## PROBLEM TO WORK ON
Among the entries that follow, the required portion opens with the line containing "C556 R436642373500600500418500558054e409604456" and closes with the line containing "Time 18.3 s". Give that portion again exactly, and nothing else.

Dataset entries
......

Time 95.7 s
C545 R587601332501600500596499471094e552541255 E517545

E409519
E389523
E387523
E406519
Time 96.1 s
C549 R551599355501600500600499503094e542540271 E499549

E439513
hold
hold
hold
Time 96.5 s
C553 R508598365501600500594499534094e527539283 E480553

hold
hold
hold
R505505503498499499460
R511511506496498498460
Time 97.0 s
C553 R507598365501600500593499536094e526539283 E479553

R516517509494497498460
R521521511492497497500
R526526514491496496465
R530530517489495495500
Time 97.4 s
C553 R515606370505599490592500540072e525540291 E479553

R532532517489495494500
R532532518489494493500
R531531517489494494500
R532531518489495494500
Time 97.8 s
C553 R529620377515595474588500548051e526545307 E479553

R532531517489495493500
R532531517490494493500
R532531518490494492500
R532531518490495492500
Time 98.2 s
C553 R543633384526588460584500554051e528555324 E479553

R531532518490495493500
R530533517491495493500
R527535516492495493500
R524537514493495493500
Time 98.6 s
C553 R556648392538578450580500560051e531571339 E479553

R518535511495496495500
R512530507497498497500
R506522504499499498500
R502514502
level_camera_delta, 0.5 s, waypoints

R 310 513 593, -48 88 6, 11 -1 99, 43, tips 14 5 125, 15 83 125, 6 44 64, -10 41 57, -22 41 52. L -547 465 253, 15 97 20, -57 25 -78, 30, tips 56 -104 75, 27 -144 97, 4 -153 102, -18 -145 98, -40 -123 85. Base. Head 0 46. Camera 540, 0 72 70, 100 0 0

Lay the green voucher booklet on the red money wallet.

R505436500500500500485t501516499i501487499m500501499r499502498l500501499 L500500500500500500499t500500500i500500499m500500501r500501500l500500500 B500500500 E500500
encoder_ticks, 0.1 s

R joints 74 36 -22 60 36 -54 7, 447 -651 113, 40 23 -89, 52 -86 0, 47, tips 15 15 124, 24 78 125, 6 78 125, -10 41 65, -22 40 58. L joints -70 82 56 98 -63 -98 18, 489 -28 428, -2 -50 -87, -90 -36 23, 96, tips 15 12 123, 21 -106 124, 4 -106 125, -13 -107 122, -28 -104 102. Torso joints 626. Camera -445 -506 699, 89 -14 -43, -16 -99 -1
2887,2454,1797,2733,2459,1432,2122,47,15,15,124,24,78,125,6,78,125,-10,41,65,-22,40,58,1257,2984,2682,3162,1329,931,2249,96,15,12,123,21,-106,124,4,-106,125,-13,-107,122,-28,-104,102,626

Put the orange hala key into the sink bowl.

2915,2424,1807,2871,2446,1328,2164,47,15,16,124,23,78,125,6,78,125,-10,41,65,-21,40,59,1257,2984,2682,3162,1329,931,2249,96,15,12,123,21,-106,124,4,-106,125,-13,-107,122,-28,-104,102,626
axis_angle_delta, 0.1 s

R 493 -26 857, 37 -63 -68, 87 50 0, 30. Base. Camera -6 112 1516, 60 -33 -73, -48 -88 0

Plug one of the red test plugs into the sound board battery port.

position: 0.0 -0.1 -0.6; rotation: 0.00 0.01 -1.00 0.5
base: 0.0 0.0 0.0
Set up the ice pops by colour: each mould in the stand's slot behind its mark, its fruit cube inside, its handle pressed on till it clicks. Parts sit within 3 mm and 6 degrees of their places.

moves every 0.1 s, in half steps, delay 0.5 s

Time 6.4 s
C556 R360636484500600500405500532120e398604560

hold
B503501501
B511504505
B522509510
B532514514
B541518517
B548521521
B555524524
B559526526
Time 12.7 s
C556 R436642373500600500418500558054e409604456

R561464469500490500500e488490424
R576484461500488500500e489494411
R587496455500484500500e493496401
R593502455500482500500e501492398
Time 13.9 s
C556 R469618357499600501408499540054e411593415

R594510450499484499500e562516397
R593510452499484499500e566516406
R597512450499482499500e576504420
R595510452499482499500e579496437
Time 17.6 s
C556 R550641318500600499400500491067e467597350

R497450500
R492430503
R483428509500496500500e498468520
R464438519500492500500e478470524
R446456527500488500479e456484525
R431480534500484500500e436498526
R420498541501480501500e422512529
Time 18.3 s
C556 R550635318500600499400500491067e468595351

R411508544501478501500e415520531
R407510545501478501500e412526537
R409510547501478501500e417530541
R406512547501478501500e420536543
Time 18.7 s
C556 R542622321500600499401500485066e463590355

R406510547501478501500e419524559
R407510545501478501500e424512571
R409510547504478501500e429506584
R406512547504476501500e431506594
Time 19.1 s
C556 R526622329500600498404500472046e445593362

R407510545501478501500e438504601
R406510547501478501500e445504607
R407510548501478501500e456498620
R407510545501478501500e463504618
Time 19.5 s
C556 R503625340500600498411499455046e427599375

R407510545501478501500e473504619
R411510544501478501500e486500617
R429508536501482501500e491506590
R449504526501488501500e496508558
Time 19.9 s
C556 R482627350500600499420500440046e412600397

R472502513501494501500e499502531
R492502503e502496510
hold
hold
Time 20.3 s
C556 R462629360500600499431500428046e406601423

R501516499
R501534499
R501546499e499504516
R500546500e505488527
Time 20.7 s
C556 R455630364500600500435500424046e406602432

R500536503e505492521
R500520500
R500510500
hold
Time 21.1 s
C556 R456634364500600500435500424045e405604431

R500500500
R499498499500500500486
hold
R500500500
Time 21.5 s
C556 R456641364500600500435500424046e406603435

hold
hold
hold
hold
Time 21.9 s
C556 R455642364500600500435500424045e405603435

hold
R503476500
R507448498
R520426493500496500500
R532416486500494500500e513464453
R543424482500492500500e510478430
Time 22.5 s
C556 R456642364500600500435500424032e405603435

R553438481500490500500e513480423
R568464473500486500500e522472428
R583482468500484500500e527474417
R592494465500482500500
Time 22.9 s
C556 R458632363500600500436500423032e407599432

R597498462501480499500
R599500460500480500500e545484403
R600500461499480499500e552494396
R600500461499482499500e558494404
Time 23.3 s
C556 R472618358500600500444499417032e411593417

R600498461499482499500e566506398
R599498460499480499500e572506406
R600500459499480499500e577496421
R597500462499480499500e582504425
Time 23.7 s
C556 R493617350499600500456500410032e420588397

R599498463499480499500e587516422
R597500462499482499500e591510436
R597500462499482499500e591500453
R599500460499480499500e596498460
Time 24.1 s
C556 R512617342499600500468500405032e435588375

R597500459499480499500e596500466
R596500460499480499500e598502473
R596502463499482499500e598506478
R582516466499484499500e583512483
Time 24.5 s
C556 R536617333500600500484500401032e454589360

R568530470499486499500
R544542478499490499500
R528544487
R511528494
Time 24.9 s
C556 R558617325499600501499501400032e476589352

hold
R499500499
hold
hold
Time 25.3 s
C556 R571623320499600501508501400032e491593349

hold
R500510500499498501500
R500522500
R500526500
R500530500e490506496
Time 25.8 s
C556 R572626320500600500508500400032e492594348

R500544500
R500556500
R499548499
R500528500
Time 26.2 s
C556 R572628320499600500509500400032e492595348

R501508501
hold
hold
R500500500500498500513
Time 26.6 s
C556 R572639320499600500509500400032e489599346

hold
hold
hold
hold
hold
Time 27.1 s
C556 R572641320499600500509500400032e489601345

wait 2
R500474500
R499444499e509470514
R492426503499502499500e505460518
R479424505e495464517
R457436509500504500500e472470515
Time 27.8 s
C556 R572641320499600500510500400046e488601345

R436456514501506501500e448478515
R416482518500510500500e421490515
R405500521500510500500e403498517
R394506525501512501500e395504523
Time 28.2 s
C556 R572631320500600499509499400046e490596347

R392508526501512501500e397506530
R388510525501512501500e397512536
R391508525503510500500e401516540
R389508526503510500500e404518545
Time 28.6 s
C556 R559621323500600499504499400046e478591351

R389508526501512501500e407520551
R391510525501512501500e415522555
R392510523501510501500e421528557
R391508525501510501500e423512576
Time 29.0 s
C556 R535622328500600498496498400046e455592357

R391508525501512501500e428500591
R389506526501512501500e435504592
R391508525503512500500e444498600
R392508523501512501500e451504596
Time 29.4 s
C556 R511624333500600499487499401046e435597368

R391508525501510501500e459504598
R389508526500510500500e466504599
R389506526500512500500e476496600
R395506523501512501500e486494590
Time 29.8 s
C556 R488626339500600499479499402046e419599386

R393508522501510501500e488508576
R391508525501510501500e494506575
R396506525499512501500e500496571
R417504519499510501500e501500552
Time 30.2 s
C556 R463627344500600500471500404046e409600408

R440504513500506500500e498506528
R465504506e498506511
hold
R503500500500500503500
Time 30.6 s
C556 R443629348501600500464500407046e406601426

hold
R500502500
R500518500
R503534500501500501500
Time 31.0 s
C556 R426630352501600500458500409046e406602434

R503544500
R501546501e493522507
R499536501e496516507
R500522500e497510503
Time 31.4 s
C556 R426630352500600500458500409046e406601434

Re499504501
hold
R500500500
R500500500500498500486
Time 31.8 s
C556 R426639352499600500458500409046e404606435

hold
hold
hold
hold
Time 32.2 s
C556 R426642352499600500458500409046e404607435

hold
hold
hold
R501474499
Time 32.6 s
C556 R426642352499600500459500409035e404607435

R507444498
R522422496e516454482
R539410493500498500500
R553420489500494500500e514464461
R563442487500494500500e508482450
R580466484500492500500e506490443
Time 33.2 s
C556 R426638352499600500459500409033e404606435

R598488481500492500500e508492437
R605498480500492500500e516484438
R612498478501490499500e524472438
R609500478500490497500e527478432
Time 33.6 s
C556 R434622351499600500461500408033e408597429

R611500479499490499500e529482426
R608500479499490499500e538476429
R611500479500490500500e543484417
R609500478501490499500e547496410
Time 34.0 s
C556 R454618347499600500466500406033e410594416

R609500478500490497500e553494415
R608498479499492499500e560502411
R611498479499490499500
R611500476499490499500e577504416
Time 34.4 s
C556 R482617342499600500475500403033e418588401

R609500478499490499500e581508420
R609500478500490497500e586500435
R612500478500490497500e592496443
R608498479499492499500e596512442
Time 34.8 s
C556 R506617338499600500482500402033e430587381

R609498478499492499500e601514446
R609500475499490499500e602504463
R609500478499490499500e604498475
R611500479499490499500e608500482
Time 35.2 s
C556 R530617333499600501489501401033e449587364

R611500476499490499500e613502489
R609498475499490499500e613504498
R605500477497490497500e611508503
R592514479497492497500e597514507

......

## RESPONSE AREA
C556 R436642373500600500418500558054e409604456

R561464469500490500500e488490424
R576484461500488500500e489494411
R587496455500484500500e493496401
R593502455500482500500e501492398
Time 13.9 s
C556 R469618357499600501408499540054e411593415

R594510450499484499500e562516397
R593510452499484499500e566516406
R597512450499482499500e576504420
R595510452499482499500e579496437
Time 17.6 s
C556 R550641318500600499400500491067e467597350

R497450500
R492430503
R483428509500496500500e498468520
R464438519500492500500e478470524
R446456527500488500479e456484525
R431480534500484500500e436498526
R420498541501480501500e422512529
Time 18.3 s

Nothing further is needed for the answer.